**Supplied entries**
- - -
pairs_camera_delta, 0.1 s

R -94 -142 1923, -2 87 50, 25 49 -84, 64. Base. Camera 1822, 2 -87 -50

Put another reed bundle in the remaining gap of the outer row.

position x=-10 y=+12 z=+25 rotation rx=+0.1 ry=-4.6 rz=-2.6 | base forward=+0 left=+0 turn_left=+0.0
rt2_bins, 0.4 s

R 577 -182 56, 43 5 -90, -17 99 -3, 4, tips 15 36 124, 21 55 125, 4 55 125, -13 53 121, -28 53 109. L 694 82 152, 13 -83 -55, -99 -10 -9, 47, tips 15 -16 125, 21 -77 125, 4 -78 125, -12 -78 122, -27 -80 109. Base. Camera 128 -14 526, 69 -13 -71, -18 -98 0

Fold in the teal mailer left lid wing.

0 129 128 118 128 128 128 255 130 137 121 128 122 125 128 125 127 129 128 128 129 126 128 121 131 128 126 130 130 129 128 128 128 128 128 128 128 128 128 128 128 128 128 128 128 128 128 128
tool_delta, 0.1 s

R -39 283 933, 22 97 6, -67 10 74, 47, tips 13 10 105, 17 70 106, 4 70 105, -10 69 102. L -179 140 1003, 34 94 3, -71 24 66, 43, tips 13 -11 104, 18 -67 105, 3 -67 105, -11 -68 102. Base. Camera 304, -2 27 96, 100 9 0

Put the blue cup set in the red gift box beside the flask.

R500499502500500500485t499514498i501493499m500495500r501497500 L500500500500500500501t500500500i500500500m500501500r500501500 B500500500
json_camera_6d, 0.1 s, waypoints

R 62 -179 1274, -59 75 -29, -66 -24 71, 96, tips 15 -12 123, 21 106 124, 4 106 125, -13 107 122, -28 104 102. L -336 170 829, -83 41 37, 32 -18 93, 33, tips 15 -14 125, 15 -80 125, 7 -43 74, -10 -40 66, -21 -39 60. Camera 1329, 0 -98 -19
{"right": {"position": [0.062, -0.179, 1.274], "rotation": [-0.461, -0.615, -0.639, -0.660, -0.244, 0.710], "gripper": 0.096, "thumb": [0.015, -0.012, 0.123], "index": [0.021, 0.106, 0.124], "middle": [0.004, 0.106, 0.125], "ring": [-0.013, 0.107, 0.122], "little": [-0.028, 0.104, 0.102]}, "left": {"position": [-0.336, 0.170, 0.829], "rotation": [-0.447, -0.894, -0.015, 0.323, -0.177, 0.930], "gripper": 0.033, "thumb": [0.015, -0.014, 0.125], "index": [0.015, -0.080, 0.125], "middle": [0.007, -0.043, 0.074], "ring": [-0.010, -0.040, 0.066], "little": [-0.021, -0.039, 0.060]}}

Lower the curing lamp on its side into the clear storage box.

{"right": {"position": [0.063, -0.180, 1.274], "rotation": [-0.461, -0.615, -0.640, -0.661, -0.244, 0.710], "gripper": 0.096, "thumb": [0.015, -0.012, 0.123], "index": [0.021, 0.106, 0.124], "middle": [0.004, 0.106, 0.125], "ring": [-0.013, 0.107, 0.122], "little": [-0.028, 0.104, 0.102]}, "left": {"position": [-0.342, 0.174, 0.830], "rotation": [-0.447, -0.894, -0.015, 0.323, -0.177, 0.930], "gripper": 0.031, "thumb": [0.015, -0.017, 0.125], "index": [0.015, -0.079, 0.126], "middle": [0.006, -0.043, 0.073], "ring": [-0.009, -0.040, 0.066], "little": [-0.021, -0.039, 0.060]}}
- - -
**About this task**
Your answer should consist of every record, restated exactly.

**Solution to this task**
pairs_camera_delta, 0.1 s

R -94 -142 1923, -2 87 50, 25 49 -84, 64. Base. Camera 1822, 2 -87 -50

Put another reed bundle in the remaining gap of the outer row.

position x=-10 y=+12 z=+25 rotation rx=+0.1 ry=-4.6 rz=-2.6 | base forward=+0 left=+0 turn_left=+0.0
rt2_bins, 0.4 s

R 577 -182 56, 43 5 -90, -17 99 -3, 4, tips 15 36 124, 21 55 125, 4 55 125, -13 53 121, -28 53 109. L 694 82 152, 13 -83 -55, -99 -10 -9, 47, tips 15 -16 125, 21 -77 125, 4 -78 125, -12 -78 122, -27 -80 109. Base. Camera 128 -14 526, 69 -13 -71, -18 -98 0

Fold in the teal mailer left lid wing.

0 129 128 118 128 128 128 255 130 137 121 128 122 125 128 125 127 129 128 128 129 126 128 121 131 128 126 130 130 129 128 128 128 128 128 128 128 128 128 128 128 128 128 128 128 128 128 128
tool_delta, 0.1 s

R -39 283 933, 22 97 6, -67 10 74, 47, tips 13 10 105, 17 70 106, 4 70 105, -10 69 102. L -179 140 1003, 34 94 3, -71 24 66, 43, tips 13 -11 104, 18 -67 105, 3 -67 105, -11 -68 102. Base. Camera 304, -2 27 96, 100 9 0

Put the blue cup set in the red gift box beside the flask.

R500499502500500500485t499514498i501493499m500495500r501497500 L500500500500500500501t500500500i500500500m500501500r500501500 B500500500
json_camera_6d, 0.1 s, waypoints

R 62 -179 1274, -59 75 -29, -66 -24 71, 96, tips 15 -12 123, 21 106 124, 4 106 125, -13 107 122, -28 104 102. L -336 170 829, -83 41 37, 32 -18 93, 33, tips 15 -14 125, 15 -80 125, 7 -43 74, -10 -40 66, -21 -39 60. Camera 1329, 0 -98 -19
{"right": {"position": [0.062, -0.179, 1.274], "rotation": [-0.461, -0.615, -0.639, -0.660, -0.244, 0.710], "gripper": 0.096, "thumb": [0.015, -0.012, 0.123], "index": [0.021, 0.106, 0.124], "middle": [0.004, 0.106, 0.125], "ring": [-0.013, 0.107, 0.122], "little": [-0.028, 0.104, 0.102]}, "left": {"position": [-0.336, 0.170, 0.829], "rotation": [-0.447, -0.894, -0.015, 0.323, -0.177, 0.930], "gripper": 0.033, "thumb": [0.015, -0.014, 0.125], "index": [0.015, -0.080, 0.125], "middle": [0.007, -0.043, 0.074], "ring": [-0.010, -0.040, 0.066], "little": [-0.021, -0.039, 0.060]}}

Lower the curing lamp on its side into the clear storage box.

{"right": {"position": [0.063, -0.180, 1.274], "rotation": [-0.461, -0.615, -0.640, -0.661, -0.244, 0.710], "gripper": 0.096, "thumb": [0.015, -0.012, 0.123], "index": [0.021, 0.106, 0.124], "middle": [0.004, 0.106, 0.125], "ring": [-0.013, 0.107, 0.122], "little": [-0.028, 0.104, 0.102]}, "left": {"position": [-0.342, 0.174, 0.830], "rotation": [-0.447, -0.894, -0.015, 0.323, -0.177, 0.930], "gripper": 0.031, "thumb": [0.015, -0.017, 0.125], "index": [0.015, -0.079, 0.126], "middle": [0.006, -0.043, 0.073], "ring": [-0.009, -0.040, 0.066], "little": [-0.021, -0.039, 0.060]}}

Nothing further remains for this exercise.